I traced it onto the shirt with a pencil and embroidered it, taxing my artistic abilities to the max, while I watched the Ford/Carter debates on the dorm-basement TV. Did a so-so job on its proportions, but, hey, it's not a real car anyway, so accuracy is irrelevant!
Wednesday, March 05, 2008
A great idea, at the time
The next part, though, is elaborate and unnecssary. Some grandiose wanna-be Nature Lover decided that it needs to have a scenic overlook (which will go on the other side of this guardrail). So now a big wide observation deck must go where we thought only a level, bikeable path over the bank needed to go.
That means the death of that beautiful old cedar in the top picture, and, worse, it means pressure-treated pilings to support the deck.

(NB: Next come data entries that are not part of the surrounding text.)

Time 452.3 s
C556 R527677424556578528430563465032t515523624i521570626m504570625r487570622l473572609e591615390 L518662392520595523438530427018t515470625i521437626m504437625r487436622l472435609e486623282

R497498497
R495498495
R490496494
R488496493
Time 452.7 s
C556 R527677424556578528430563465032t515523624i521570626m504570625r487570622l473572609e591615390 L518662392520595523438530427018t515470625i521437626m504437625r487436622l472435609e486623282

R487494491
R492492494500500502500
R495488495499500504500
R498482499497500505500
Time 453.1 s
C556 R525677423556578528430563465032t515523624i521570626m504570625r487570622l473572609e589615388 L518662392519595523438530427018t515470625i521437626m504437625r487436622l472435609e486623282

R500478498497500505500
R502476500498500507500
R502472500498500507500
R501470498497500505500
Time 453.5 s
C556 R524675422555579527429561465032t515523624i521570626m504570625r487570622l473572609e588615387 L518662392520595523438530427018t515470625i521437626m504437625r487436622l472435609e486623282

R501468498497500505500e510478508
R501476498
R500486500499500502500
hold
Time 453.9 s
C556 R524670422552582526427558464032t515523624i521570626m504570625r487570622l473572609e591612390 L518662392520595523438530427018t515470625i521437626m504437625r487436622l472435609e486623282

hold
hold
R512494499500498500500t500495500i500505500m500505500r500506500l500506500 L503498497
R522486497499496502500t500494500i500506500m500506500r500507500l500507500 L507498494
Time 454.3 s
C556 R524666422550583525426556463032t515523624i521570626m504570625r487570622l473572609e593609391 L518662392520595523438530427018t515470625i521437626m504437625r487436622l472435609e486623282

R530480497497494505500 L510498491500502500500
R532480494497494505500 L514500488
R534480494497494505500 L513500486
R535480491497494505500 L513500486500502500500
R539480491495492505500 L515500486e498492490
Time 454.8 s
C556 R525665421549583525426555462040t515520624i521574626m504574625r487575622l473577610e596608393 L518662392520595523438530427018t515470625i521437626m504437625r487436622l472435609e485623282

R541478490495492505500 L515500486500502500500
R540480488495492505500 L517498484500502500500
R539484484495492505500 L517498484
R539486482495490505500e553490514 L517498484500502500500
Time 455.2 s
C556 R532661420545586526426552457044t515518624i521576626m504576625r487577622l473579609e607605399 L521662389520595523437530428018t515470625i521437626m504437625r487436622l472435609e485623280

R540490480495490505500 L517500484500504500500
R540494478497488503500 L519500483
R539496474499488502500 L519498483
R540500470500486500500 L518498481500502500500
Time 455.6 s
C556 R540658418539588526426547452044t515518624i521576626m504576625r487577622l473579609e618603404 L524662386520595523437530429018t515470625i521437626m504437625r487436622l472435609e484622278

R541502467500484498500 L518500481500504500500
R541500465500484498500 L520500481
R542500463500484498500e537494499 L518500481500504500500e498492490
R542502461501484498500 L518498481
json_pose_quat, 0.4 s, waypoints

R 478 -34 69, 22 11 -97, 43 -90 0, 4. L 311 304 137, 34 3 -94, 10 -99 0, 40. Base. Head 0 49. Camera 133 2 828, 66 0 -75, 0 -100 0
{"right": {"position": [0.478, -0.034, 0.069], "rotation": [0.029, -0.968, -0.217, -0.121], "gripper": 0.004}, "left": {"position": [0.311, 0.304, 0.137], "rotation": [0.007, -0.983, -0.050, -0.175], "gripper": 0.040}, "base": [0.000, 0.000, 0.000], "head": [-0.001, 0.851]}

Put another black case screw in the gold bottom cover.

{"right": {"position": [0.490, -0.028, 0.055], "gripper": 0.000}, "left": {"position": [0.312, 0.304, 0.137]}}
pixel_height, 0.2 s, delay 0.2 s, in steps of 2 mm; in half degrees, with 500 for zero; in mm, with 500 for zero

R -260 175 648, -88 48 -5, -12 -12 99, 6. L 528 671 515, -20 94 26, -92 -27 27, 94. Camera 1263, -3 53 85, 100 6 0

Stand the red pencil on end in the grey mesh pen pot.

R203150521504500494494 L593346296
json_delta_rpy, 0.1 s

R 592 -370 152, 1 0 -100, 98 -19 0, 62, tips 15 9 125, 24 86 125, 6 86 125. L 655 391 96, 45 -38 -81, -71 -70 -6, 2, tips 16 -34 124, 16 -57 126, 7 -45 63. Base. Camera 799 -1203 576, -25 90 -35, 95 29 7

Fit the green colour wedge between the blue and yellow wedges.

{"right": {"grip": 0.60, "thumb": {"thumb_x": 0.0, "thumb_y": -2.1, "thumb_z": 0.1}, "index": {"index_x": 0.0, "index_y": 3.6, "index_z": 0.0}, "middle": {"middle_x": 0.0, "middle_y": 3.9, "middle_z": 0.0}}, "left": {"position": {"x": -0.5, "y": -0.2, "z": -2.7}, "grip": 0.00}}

Pressure-treated lumber is necessary if you have to use wooden posts. Of course. Otherwise they'd rot quickly. And while there are newer, less toxic types of pressure treatment, they are lower-rated, and suitable only for residential use. To live outdoors in salt water, the rating must be 2.5 (explained in this article -- see the green box and below), and that means CCA (chromated copper arsenate. Yes, that is arsenic).
At the very least, we could have required some other material be used. None are very good, rammed into this precious creek, but pressure-treatment means slow leach of poison into the water when the tide comes up.
Woulda coulda shoulda, again. From now on, we'll have to be vigilant about any project, even one that seems as blasted nature-friendly as a bike path.